Hi all,

I am new to OpenCL and to this forum. I wrote a simple application for my purposes to measure the peak FLOP/s of a device in OpenCL. I wanted to check how the datatypes affect the performance.
Basically I just ported my older code from CUDA in order to compare the results as I am considering OpenCL as an alternative. It is based on a simple FMAD code to maximize the throughput.


I programmed it under Windows as I couldn't make NVIDIA and ATI GPUs work together in Linux.
So here's my first question - has anyone succeeded having OpenCL capable GeForce/TESLA and Radeon in Linux? I've noticed that the drivers do something with the kernel, hence the problem.
The second one is related to OpenCL - Sometimes when I run the program on weaker GPUs (i.e. mobile ones) I get an error indicating that it is out of the resources.
Is there any way of getting information about that in advance - before actually running a kernel?
The GPU driver crashes sometimes because of that, it would be good to avoid that.

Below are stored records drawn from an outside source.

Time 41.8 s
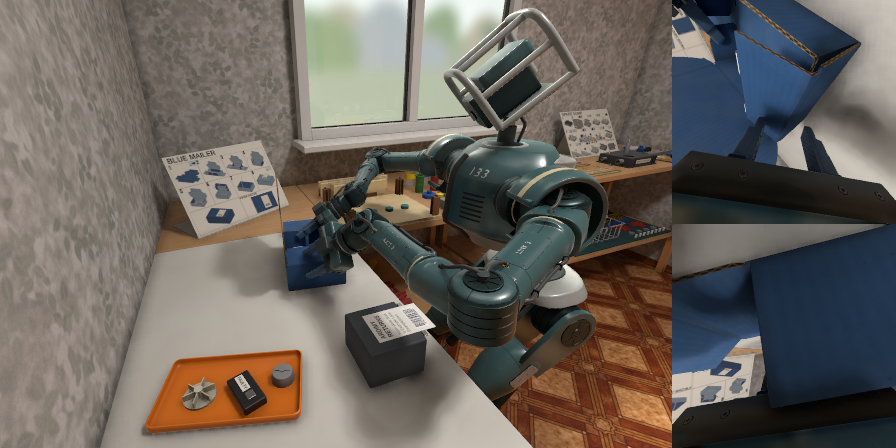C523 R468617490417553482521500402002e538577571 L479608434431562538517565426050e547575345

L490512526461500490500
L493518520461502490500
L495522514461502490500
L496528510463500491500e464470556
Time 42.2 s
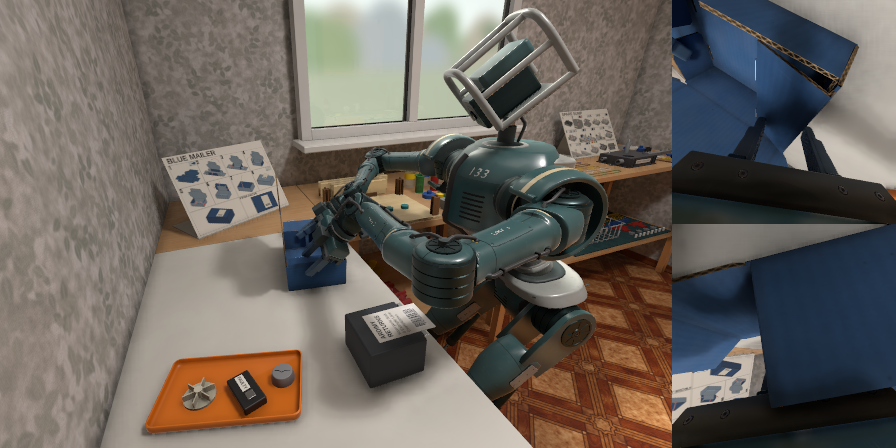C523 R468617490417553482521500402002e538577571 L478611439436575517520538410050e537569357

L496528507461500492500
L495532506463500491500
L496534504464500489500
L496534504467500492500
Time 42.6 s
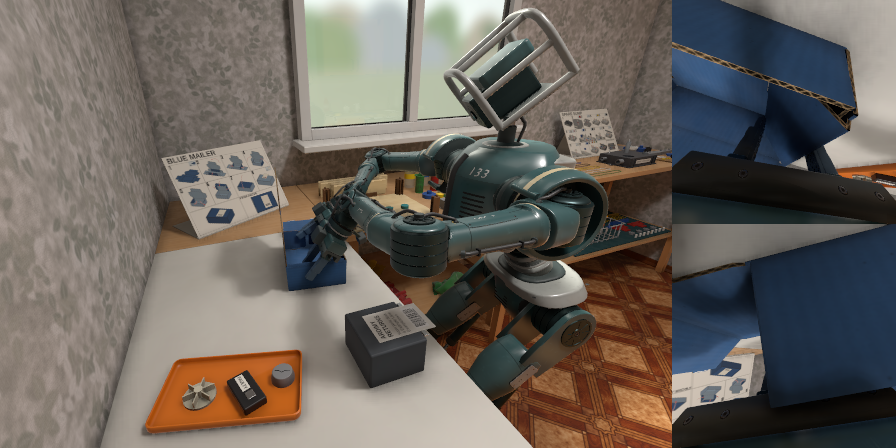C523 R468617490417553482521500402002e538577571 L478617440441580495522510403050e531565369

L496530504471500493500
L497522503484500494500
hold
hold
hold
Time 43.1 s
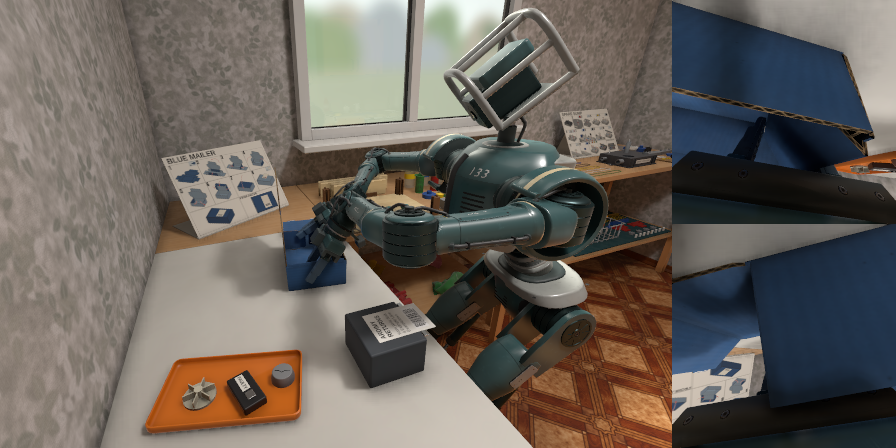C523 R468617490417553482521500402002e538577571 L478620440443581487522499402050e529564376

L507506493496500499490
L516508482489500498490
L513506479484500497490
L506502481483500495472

Anyway, you can download the exe here

http://olab.is.s.u-tokyo.ac.jp/~kamil.rocki/FlopsCL.exe

or here

http://olab.is.s.u-tokyo.ac.jp/~kamil.r ... jects.html

and test it. So far I've run it on AMD, Intel and NVIDIA platforms and several ATI/NVIDIA GPUs + Intel Sandy Bridge/Ivy Bridge CPUs. Seems to give proper results. Any comments/suggestions appreciated.

The problem size that can be adjusted is the number of workgroups (I named it 'Blocks' as in CUDA). If you are planning to use a weaker GPU you might want to decrease it. Larger problem give more precise measurements on average.

Feel free to use and share it if you find it useful.

Kamil